Existem também propostas mais tímidas, como a PEC 34/2021, do senador Paulo Paim, que prevê o voto apenas nas eleições locais, após quatro anos de residência. E há ainda projetos como o PL 573/2007, entre outros, apensados à PEC 347, que tratam de mudanças na legislação eleitoral.

O ponto central é que a maior parte das decisões sobre políticas migratórias acontece em nível federal. Por isso, restringir o voto ao nível municipal limita o impacto político dos migrantes. A PEC 347 representa, de fato, um avanço necessário e coerente com os princípios democráticos.

Manifestante durante a Marcha dos Imigrantes (São Paulo, 2019), reivindicando direito a voto para migrantes no Brasil. (Foto: Eduarda Esteves/MigraMundo – dez.2019)

Como o voto de migrantes é tratado em outros países da América Latina?
A América Latina já avançou muito mais que o Brasil nessa questão. Na Argentina, o voto é garantido nacionalmente, ainda que algumas províncias coloquem obstáculos. No Paraguai, migrantes podem votar até para governador. No Chile e no Uruguai, também há direito ao voto presidencial — embora, no caso uruguaio, o tempo de residência exigido seja bastante longo.

Esses exemplos mostram que a participação política de migrantes é uma realidade consolidada na região. O Brasil, ao ainda não permitir nenhum nível de participação, precisa se alinhar a esse padrão de democracia e inclusão.

Há alguma percepção — ainda que inicial — sobre como essa pauta é vista pelo Congresso Nacional?
O cenário atual é mais plural e interessante do que no passado. Em 2009, a migração era majoritariamente sul-americana, com forte presença boliviana, em um contexto de governos de esquerda no continente. Isso gerava resistência por parte de setores conservadores.

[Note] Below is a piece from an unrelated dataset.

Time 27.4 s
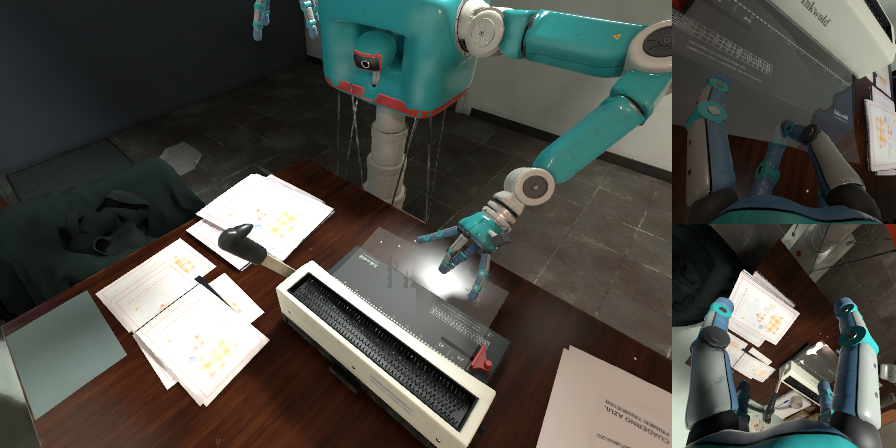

Hoje, o perfil migrante no Brasil é mais diverso e o debate político se expandiu. A Frente Parlamentar pelos Direitos dos Migrantes e Refugiados conta com parlamentares de direita. Já a Comissão Mista de Migração e Refúgio tem uma base progressista. Isso mostra que o tema atravessa diferentes campos ideológicos.

Apesar de o debate ainda ser incipiente, há espaço para avançar — especialmente se o governo federal assumir essa pauta como prioridade. E mais: os votos dos migrantes provavelmente não se diferenciariam muito dos votos dos brasileiros. Pelo contrário, há uma tendência de alinhamento.

Alguns países limitam o voto de não nacionais ao nível municipal. Outros permitem também o voto nacional. Qual formato o senhor defende para o Brasil?
Minha posição é clara: defendo o direito de votar e ser votado em todas as instâncias — municipal, estadual e federal. A proposta da PEC 347 vai nesse sentido. Reconhecer apenas o voto local é importante como passo inicial, mas não resolve o problema da exclusão política. A participação plena é essencial para que migrantes possam influenciar políticas que afetam suas vidas, principalmente aquelas decididas em nível nacional.

O senhor acha viável incluir na questão do voto migrante uma abertura para que brasileiros no exterior também votem para o Legislativo (além do voto já existente para presidente)?

Com certeza. Essa pauta complementa a luta por direitos políticos no Brasil. Atualmente, brasileiros no exterior só podem votar para presidente. No entanto, há diversos projetos em tramitação que propõem a ampliação desse direito:

– PL 3.472/2019 – propõe o voto no exterior para governador, senador, deputados federal, estadual e distrital.
– PL 398/2003 e PL 6.709/2006 – tratam do voto para governador e senador.
– PEC 436/2009 – propõe voto para deputado federal por brasileiros no exterior.
– PLC 309/2005 – cria quatro vagas específicas na Câmara para brasileiros residentes em diferentes regiões do mundo.

Há inclusive propostas de criar um 27º estado simbólico, formado por brasileiros no exterior, como acontece no Uruguai. Essa é uma pauta que reforça a ideia de cidadania transnacional e que está alinhada com o princípio que também defendemos para os migrantes residentes no Brasil: ‘Lá e cá, direitos para todos.’